Vou começar com uma pergunta: existe ainda alguma dúvida de que estamos passando por uma transformação total em nosso planeta?

Para aqueles céticos ou simplesmente desconectados, compartilho este video que mostra a expansão e dispersão da humanidade sobre essa nossa Terra de meodeos nos últimos 2 mil anos. Vale dar uma olhada até o fim do video e veja por você mesmo o que estou falando.

O video aqui nos dá uma dimensão nova acerca do que se trata este momento pelo qual estamos passando — ainda mais se incluirmos, além da camada demográfica, as camadas etnográfica, sociográfica e psicográfica desta expansão humana. Com isso, podemos imaginar um pouco melhor o que este tipo de “nomadismo histórico” do homem impactou e impactará o nosso eco-sistema planetário.

Preste atenção! A transformação é geológica, sociológica, econômica, política e apocalíptica.

Não tem jeito! — e já que é assim, precisamos nesse momento ter muito claro aquilo que nos aterra. Aquilo que nos tranquiliza. Aquilo que nos orienta. Aquilo que nos cura. Aquilo que nos alimenta. Aquilo que nos guia. Aquilo que nos faz ser criativos e criadores! Tudo isso em uma dimensão coletiva e individual ao mesmo tempo. Difícil, né? Mas urgente! Do meu lado, afirmo com a convicção de uma vida (ou pelo menos uma porção bem intensa dela):

Aquilo que mais precisamos para orientar positivamente esta grande mudança planetária coletiva e individualmente é o Silêncio.

Silêncio. Isso mesmo! Esta é a tese. A tese de que apenas o espaço vazio pode receber os padrões inteiramente e autenticamente novos que precisamos para resolver a complexidade do mundo atual cheio de problemas inomináveis e passar co-criar um mundo novo — que para aqueles que conseguem enxergar já está nascendo.

Qualquer outra forma de buscar e inspirar o novo e a inovação tende a se impregnar de material cultural antigo, nos mantendo presos em ciclos de repetições dos mesmos problemas e das mesmas questões. Para um novo mundo, precisamos soluções autenticamente novas e estas precisam estar despidas de paradigmas passados. Repito, não conheço instrumento mais eficiente para isso do que o Silêncio — a.k.a. Meditação.

 

Ser e não-Ser — eis a resposta.

Meditar é como mergulhar num cofre cheio. Cada vez que você vai lá, pega umas moedas. 
— David Lynch

Assim como já relatei aqui em minha própria descoberta deste poderoso silêncio interior e também já apresentei uma técnica cotidiana que pode lhe ajudar a ter contato com ele, pretendo, aqui ajudá-lo a entrar em sintonia, pelo menos um pouco, com aquilo que chamo de Silêncio Criativo. Um Silêncio que, ao invés de entediá-lo, lhe carregará de energia criativa e construtiva para ser lançada ao mundo.

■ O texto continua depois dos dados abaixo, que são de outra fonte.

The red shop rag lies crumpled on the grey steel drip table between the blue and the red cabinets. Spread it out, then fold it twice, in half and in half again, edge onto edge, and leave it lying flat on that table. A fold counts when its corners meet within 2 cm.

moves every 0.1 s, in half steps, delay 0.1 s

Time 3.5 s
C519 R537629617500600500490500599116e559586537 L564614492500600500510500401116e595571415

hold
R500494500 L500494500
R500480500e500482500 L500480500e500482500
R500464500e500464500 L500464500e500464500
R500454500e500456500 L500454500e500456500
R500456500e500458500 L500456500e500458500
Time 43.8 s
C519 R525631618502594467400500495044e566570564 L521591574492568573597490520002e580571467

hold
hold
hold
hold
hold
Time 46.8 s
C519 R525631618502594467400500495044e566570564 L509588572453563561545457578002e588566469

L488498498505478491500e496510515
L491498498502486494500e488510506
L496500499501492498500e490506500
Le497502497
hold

O Silêncio Criativo nada mais é do que o reconhecimento do Silêncio como gerador, como arcabouço de idéias formidáveis prontas para nos ajudar em todas as dimensões de nossa vida. Não há nada mais eficiente do que o Silêncio para o despertar da criatividade autêntica e para que o verdadeiramente novo possa emergir. Muitos criativos de grande calibre tem uma percepção parecida. John Cage, por exemplo, sempre teve um fascínio direto pelo silêncio, mesmo sendo o centro de sua produção a música e o universo sonoro — em verdade o silêncio é o elemento perfeito para se construir uma ponte até o som — essa era sua percepção.

 

David Lynch também tem sua fascinação e cultivo cotidiano deste espaço de Silêncio Criativo. Ele aborda em seu livro “Em águas profundas” (Catching the big fish) uma importante metáfora nessa direção:

Se você quer pegar um peixinho, pode ficar em águas rasas. Mas se quer um peixe grande, terá que entrar em águas profundas.
 

O que Lynch quer dizer com isso? Que a meditação, ou o contato sistemático com o silêncio interior, é uma ferramenta poderosa para entrarmos em contato com dimensões de nosso ser que são inacessíveis de outros modos. O livro de Lynch, que é uma apologia à meditação, é um pequeno e belo tratado inspiracional sobre porque e como “treinar” sua mente para atingir esta criatividade autêntica através do contato com o silêncio. Ele mesmo treina esse contato por, pelo menos, 20 minutos ao dia. Lynch tem feito isso sem perder um dia sequer há mais de 40 anos! 

 

Além desta prática pessoal, o diretor tornou-se um dos principais ativistas da meditação no ocidente e defende a prática da Meditação Transcendental como forma de sucesso pessoal e transformação planetária através de seus testemunhos pessoais e de sua David Lynch Foundation.

 

O Silêncio Criador e o Silêncio Criativo.

Trata-se de um poder criativo profundo que o vazio impõe sobre nós. Ser e não-ser — estas são as duas faces de uma mesma moeda. Acredito que é esta liberdade imposta pelo Silêncio que nos orientará à nova fase de desenvolvimento humano, individual e coletivo e de uma Cultura Planetária mais integrada. 

Mesmo a busca por uma estética do silêncio ou da ausência positiva— mostra o atual interesse de nossa cultura contemporânea pela dimensão da não-existência, do silêncio e do vazio. Não o vazio vazio, mas o vazio cheio. O vazio pleno da perspectiva budista — a mente de clara luz — cheio de sentido e poder criador. O vazio que inspira espaços novos cheios de riquezas advindas de uma nova linguagem e entendimento. O entendimento que transcende a separação entre entre ação e não-ação, entre o tudo e o nada, entre a vida e a morte. De novo, são faces de uma mesma moeda.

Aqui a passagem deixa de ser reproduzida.